‘The Woman in the House Across the Street from the Girl in the Window’ review: Kristen Bell dials ‘S’ for ‘silly’ in Netflix series spoof

‘The Woman in the House Across the Street from the Girl in the Window’ review: Kristen Bell dials ‘S’ for ‘silly’ in Netflix series spoof

Other than producing headline writers totally bonkers, the title is obviously intended to evoke views of the rightfully derided motion picture “The Girl in the Window” (itself a “Rear Window” homage), and any selection of other similar thrillers, a la “The Female on the Teach.”

The simple conceit is that Bell’s Anna, however working with the tragic reduction of her child and demise of her marriage, finds consolation gulping down wine and staring out her suburban window, until eventually the arrival of an appealing neighbor (“Da VInci’s Demons” star Tom Riley) with a youthful daughter begins to shake her out of her stupor.

Anna’s clumsy flirtation with the male becomes even more uncomfortable when she catches sight of his design-fairly, flight-attendant girlfriend (Shelley Hennig), till Anna witnesses what sure appears like a brutal murder — unless of course, of training course, she in some way drunkenly hallucinated the full matter.

Bell so joins a extensive line of protagonists who are unable to totally have faith in their individual senses, while her makes an attempt to persuade the police, buddies and her ex-husband (Michael Ealy) that anything transpired generally drop on deaf ears.
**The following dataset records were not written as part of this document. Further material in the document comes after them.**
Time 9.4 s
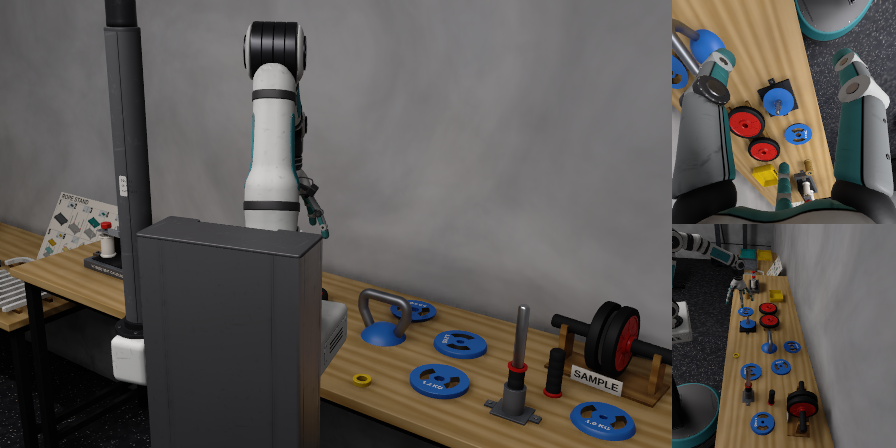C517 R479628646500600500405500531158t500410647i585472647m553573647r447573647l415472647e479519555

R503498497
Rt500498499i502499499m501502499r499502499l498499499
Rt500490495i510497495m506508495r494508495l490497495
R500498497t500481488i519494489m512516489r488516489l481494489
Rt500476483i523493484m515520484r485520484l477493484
As a substitute, her alarms provoke a lot more worry about irrespective of whether she could possibly be shedding her grip on truth.

Produced by Bell and Will Ferrell along with series creators Rachel Ramras, Hugh Davidson and Larry Dorf (whose credits include the cheeky Grownup Swim animated spoof “Mike Tyson Mysteries”), the sequence does a moderately great occupation teasing out the thriller and suspects but begins to run on fumes in advance of the eight episodes are above.

That’s an inevitable obstacle when seeking to simultaneously spoof the genre and tease out an actual thriller about this episodic structure, but it needs a extra fragile touch than the display persistently displays.

Many thanks to Bell, “The Girl in the Home” (etcetera., and so on.) is a bit far more pleasant than just sipping wine and idly surveilling one’s neighbors. Just not more than enough to generate considerably enthusiasm about the prospect of boarding this practice once more.

“The Woman in the Household Throughout the Street from the Woman in the Window” premieres Jan. 28 on Netflix.